The FDA has expanded the approval of blinatumomab (Blincyto) for the treatment of relapsed or refractory B-cell precursor acute lymphoblastic leukemia in adults and children.
The approval expands the indication to include Philadelphia chromosome–positive patients
The US Food and Drug Administration (FDA) has granted full approval to blinatumomab (Blincyto) for the treatment of relapsed or refractory B-cell precursor acute lymphoblastic leukemia (ALL) in adults and children, and expanded its indication to include Philadelphia chromosome–positive patients.
“For researchers and physicians, overall survival is the primary goal of treatment and the gold standard of outcomes, demonstrating a clear value to patients,” said study investigator Anthony Stein, MD, co-director of the Gehr Family Center for Leukemia Research, City of Hope, Duarte, California, in a press release. “Data from the TOWER study support the use of this single-agent bispecific T-cell engager immunotherapy, the first to demonstrate superior overall survival in patients with Philadelphia chromosome–negative relapsed or refractory B-cell precursor ALL, offering a much needed alternative with significantly improved outcomes over standard-of-care chemotherapy.”
The phase III TOWER study was a randomized, open-label study that included 405 adult patients with Philadelphia chromosome–negative relapsed or refractory B-cell precursor ALL. Patients in the study were randomized 2:1 to receive blinatumomab (n = 271) or investigator’s choice of standard-of-care chemotherapy (n = 134).
The study was ended early based on the improved efficacy of blinatumomab, which demonstrated an improvement in median overall survival over standard-of-care chemotherapy (7.7 months vs 4 months; hazard ratio for death, 0.71; P = .012). The results were published earlier this year in the New England Journal of Medicine.
The FDA’s expanded indication is based on data from the phase II ALCANTARA study, a single-arm, open-label study that investigated blinatumomab in 45 adult patients with Philadelphia chromosome–positive relapsed or refractory B-cell precursor ALL. Results of the study, one of the largest conducted in this patient population, were published in the Journal of Clinical Oncology.

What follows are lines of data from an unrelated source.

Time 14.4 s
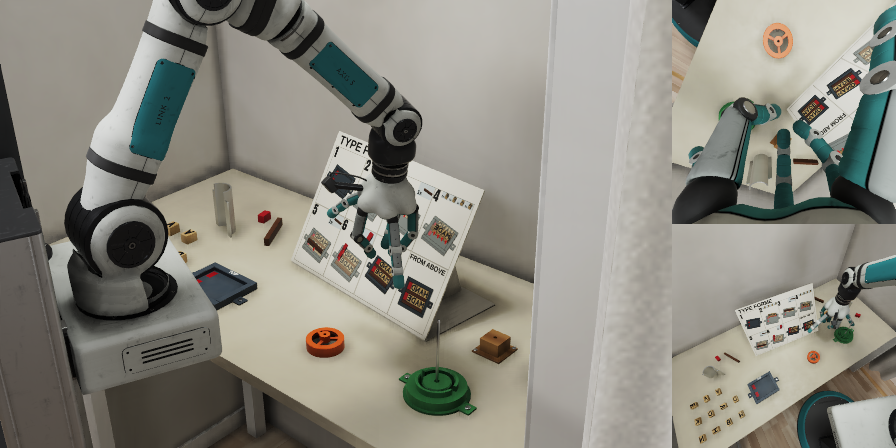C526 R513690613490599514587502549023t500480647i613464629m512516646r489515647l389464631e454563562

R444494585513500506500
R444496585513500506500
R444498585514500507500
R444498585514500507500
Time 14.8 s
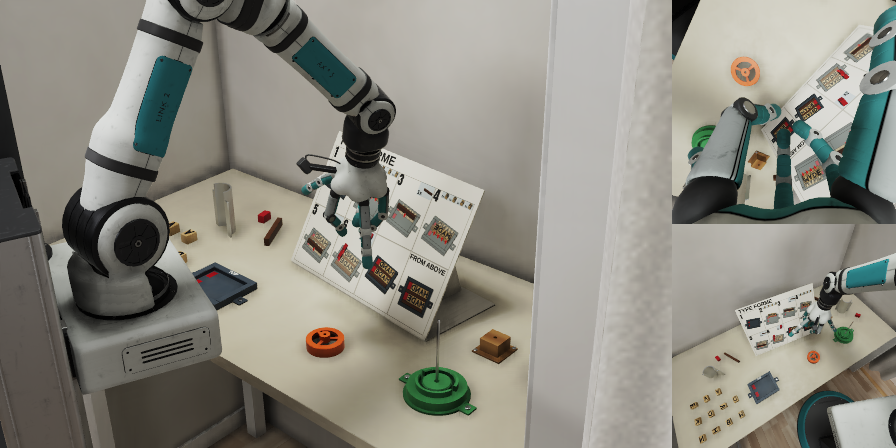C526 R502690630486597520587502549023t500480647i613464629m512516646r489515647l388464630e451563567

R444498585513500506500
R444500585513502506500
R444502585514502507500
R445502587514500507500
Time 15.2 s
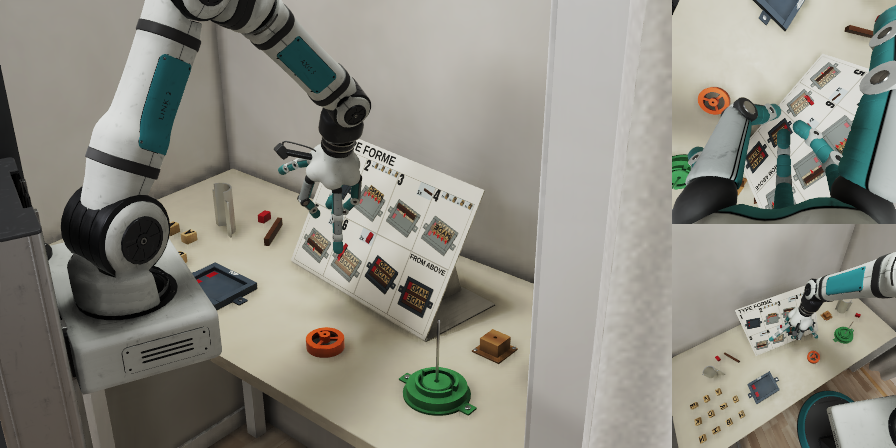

Efficacy was based on the complete remission rate, duration of complete remission, and proportion of patients with a minimal residual disease–negative complete remission or complete remission with partial hematologic recovery within 2 cycles. More than one-third (36%) of patients achieved the primary study endpoint, including 4 of 10 patients with T315I mutations. Fourteen of 16 patients achieving the primary endpoint achieved a complete response. Among those patients who responded, 47% had three or more prior tyrosine kinase inhibitors and 35% had prior ponatinib.
The most common adverse events (≥ 10%) in the blinatumomab arm were cough, cytokine release syndrome, decreased immunoglobulins, infusion-related reaction, pyrexia, and tremor. These occurred at rates of 5% or higher compared with chemotherapy.
The FDA has included a boxed warning for blinatumomab due to the risk of neurologic toxicities and cytokine release syndrome. In the United States, the drug is also under a risk evaluation and mitigation strategy program.